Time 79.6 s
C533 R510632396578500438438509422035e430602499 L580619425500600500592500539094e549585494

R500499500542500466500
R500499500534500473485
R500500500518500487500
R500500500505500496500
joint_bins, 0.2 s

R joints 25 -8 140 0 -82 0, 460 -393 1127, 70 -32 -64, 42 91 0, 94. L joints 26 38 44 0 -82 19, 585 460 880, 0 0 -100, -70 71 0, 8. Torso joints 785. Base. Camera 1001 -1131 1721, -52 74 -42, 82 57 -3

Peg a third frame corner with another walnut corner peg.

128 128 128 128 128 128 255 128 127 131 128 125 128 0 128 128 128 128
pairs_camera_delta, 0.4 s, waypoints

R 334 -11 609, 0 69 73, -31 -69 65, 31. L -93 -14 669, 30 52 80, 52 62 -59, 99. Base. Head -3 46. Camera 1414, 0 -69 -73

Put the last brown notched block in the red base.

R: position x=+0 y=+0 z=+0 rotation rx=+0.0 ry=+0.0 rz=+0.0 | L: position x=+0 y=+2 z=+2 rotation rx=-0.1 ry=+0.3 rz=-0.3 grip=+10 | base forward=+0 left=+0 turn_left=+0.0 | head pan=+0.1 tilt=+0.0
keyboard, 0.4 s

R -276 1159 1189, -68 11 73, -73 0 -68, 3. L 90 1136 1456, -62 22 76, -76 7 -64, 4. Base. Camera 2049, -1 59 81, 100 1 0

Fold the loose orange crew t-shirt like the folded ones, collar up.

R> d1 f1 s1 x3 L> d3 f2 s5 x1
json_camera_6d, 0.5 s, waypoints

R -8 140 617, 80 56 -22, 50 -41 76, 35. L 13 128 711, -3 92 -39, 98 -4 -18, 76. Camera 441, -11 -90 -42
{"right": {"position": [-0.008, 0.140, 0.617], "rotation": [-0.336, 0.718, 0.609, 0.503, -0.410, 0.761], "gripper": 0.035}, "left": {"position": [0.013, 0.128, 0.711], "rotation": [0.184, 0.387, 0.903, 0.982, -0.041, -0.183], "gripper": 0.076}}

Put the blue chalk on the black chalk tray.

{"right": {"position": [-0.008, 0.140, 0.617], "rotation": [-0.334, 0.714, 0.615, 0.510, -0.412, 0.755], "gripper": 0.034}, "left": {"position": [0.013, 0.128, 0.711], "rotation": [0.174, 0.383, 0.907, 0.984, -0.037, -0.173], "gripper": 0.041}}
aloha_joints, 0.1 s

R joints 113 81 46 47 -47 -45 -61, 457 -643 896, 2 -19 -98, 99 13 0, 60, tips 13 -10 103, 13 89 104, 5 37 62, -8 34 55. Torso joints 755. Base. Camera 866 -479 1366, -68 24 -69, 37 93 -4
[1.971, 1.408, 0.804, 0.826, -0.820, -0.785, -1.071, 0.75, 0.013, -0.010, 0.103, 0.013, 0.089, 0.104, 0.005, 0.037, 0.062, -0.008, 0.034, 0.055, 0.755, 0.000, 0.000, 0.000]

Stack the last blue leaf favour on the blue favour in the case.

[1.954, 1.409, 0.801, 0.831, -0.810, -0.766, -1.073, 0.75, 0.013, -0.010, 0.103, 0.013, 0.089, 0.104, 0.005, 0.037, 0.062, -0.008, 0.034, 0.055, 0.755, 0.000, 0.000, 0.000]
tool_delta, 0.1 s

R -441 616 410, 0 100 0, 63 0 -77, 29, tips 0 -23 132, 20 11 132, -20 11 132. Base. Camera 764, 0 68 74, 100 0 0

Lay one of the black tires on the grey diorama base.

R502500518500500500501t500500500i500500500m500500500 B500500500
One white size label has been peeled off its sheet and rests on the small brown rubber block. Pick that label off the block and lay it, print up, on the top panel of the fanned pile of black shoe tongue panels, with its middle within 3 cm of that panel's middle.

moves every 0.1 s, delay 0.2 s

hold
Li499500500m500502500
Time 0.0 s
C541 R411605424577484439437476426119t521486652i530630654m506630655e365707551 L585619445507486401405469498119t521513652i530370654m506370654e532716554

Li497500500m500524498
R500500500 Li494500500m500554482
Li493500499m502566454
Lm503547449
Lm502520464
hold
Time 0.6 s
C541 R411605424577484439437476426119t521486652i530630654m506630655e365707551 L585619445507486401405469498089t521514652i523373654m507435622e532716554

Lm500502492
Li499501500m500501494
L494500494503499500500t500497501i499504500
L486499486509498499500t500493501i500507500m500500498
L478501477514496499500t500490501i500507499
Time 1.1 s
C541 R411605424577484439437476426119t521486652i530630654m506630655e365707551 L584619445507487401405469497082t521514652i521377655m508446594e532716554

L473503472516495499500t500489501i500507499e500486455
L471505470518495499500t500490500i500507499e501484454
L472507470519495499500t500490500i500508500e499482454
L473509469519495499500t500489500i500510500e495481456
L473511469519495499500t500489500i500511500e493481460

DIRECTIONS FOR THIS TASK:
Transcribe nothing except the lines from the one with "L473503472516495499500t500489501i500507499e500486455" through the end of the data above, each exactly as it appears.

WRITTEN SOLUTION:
L473503472516495499500t500489501i500507499e500486455
L471505470518495499500t500490500i500507499e501484454
L472507470519495499500t500490500i500508500e499482454
L473509469519495499500t500489500i500510500e495481456
L473511469519495499500t500489500i500511500e493481460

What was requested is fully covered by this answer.